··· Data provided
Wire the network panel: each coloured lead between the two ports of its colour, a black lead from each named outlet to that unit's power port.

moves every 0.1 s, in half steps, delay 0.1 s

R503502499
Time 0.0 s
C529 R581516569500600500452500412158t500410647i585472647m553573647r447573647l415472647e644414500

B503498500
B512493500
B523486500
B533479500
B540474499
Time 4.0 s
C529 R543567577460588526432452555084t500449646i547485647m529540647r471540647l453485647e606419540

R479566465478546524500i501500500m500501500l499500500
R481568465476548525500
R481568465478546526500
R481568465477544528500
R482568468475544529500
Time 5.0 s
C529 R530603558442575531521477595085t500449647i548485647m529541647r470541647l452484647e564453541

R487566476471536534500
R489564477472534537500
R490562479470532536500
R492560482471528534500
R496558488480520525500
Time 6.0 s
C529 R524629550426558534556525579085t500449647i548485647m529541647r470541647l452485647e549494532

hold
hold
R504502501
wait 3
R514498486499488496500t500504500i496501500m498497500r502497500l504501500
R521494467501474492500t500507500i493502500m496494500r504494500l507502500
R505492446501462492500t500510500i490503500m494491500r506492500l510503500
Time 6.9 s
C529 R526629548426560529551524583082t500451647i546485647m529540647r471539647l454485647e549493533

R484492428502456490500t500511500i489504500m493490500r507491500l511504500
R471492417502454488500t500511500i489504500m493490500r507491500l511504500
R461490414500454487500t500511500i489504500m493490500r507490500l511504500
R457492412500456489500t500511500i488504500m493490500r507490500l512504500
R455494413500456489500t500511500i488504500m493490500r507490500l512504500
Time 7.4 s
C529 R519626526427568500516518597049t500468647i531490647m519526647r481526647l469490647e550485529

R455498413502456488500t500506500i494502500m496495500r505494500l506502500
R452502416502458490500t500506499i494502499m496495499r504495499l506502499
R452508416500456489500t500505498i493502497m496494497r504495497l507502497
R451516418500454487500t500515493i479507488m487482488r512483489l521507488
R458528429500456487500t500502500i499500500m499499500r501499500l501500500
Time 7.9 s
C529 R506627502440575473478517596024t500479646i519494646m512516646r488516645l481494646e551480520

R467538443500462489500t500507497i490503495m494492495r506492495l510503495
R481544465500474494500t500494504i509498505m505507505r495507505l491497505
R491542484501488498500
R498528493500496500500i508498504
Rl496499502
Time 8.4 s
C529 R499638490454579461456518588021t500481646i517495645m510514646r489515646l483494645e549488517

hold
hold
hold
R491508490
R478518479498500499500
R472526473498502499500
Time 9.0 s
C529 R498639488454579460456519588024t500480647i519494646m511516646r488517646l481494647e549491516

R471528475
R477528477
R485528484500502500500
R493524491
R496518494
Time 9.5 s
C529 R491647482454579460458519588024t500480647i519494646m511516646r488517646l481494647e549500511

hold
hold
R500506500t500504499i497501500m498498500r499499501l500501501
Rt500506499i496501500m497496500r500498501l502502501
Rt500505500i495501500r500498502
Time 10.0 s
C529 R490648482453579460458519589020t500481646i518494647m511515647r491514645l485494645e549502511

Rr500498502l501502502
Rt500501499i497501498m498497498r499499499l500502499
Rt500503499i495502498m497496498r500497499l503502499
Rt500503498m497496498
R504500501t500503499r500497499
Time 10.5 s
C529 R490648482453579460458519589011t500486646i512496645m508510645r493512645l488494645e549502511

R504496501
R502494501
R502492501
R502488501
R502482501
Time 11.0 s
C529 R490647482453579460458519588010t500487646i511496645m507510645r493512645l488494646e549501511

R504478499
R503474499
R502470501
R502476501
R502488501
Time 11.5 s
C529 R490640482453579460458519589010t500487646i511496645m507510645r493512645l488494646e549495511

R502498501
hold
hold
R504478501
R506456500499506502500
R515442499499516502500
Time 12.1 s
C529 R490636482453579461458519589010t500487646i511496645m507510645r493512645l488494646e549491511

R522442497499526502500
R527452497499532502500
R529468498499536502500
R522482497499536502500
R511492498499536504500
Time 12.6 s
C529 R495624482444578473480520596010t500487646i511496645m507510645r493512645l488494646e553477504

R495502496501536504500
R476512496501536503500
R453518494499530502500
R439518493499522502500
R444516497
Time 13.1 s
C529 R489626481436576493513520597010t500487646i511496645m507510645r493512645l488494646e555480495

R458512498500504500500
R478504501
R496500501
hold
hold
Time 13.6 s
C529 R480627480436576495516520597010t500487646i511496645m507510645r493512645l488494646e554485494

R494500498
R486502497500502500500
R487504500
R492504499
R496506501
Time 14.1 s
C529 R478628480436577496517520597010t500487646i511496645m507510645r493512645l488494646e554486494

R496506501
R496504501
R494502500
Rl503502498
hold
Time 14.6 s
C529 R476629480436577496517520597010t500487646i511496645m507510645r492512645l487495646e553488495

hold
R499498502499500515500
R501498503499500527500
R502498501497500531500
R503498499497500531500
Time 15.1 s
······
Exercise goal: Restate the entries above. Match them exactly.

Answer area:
Wire the network panel: each coloured lead between the two ports of its colour, a black lead from each named outlet to that unit's power port.

moves every 0.1 s, in half steps, delay 0.1 s

R503502499
Time 0.0 s
C529 R581516569500600500452500412158t500410647i585472647m553573647r447573647l415472647e644414500

B503498500
B512493500
B523486500
B533479500
B540474499
Time 4.0 s
C529 R543567577460588526432452555084t500449646i547485647m529540647r471540647l453485647e606419540

R479566465478546524500i501500500m500501500l499500500
R481568465476548525500
R481568465478546526500
R481568465477544528500
R482568468475544529500
Time 5.0 s
C529 R530603558442575531521477595085t500449647i548485647m529541647r470541647l452484647e564453541

R487566476471536534500
R489564477472534537500
R490562479470532536500
R492560482471528534500
R496558488480520525500
Time 6.0 s
C529 R524629550426558534556525579085t500449647i548485647m529541647r470541647l452485647e549494532

hold
hold
R504502501
wait 3
R514498486499488496500t500504500i496501500m498497500r502497500l504501500
R521494467501474492500t500507500i493502500m496494500r504494500l507502500
R505492446501462492500t500510500i490503500m494491500r506492500l510503500
Time 6.9 s
C529 R526629548426560529551524583082t500451647i546485647m529540647r471539647l454485647e549493533

R484492428502456490500t500511500i489504500m493490500r507491500l511504500
R471492417502454488500t500511500i489504500m493490500r507491500l511504500
R461490414500454487500t500511500i489504500m493490500r507490500l511504500
R457492412500456489500t500511500i488504500m493490500r507490500l512504500
R455494413500456489500t500511500i488504500m493490500r507490500l512504500
Time 7.4 s
C529 R519626526427568500516518597049t500468647i531490647m519526647r481526647l469490647e550485529

R455498413502456488500t500506500i494502500m496495500r505494500l506502500
R452502416502458490500t500506499i494502499m496495499r504495499l506502499
R452508416500456489500t500505498i493502497m496494497r504495497l507502497
R451516418500454487500t500515493i479507488m487482488r512483489l521507488
R458528429500456487500t500502500i499500500m499499500r501499500l501500500
Time 7.9 s
C529 R506627502440575473478517596024t500479646i519494646m512516646r488516645l481494646e551480520

R467538443500462489500t500507497i490503495m494492495r506492495l510503495
R481544465500474494500t500494504i509498505m505507505r495507505l491497505
R491542484501488498500
R498528493500496500500i508498504
Rl496499502
Time 8.4 s
C529 R499638490454579461456518588021t500481646i517495645m510514646r489515646l483494645e549488517

hold
hold
hold
R491508490
R478518479498500499500
R472526473498502499500
Time 9.0 s
C529 R498639488454579460456519588024t500480647i519494646m511516646r488517646l481494647e549491516

R471528475
R477528477
R485528484500502500500
R493524491
R496518494
Time 9.5 s
C529 R491647482454579460458519588024t500480647i519494646m511516646r488517646l481494647e549500511

hold
hold
R500506500t500504499i497501500m498498500r499499501l500501501
Rt500506499i496501500m497496500r500498501l502502501
Rt500505500i495501500r500498502
Time 10.0 s
C529 R490648482453579460458519589020t500481646i518494647m511515647r491514645l485494645e549502511

Rr500498502l501502502
Rt500501499i497501498m498497498r499499499l500502499
Rt500503499i495502498m497496498r500497499l503502499
Rt500503498m497496498
R504500501t500503499r500497499
Time 10.5 s
C529 R490648482453579460458519589011t500486646i512496645m508510645r493512645l488494645e549502511

R504496501
R502494501
R502492501
R502488501
R502482501
Time 11.0 s
C529 R490647482453579460458519588010t500487646i511496645m507510645r493512645l488494646e549501511

R504478499
R503474499
R502470501
R502476501
R502488501
Time 11.5 s
C529 R490640482453579460458519589010t500487646i511496645m507510645r493512645l488494646e549495511

R502498501
hold
hold
R504478501
R506456500499506502500
R515442499499516502500
Time 12.1 s
C529 R490636482453579461458519589010t500487646i511496645m507510645r493512645l488494646e549491511

R522442497499526502500
R527452497499532502500
R529468498499536502500
R522482497499536502500
R511492498499536504500
Time 12.6 s
C529 R495624482444578473480520596010t500487646i511496645m507510645r493512645l488494646e553477504

R495502496501536504500
R476512496501536503500
R453518494499530502500
R439518493499522502500
R444516497
Time 13.1 s
C529 R489626481436576493513520597010t500487646i511496645m507510645r493512645l488494646e555480495

R458512498500504500500
R478504501
R496500501
hold
hold
Time 13.6 s
C529 R480627480436576495516520597010t500487646i511496645m507510645r493512645l488494646e554485494

R494500498
R486502497500502500500
R487504500
R492504499
R496506501
Time 14.1 s
C529 R478628480436577496517520597010t500487646i511496645m507510645r493512645l488494646e554486494

R496506501
R496504501
R494502500
Rl503502498
hold
Time 14.6 s
C529 R476629480436577496517520597010t500487646i511496645m507510645r492512645l487495646e553488495

hold
R499498502499500515500
R501498503499500527500
R502498501497500531500
R503498499497500531500
Time 15.1 s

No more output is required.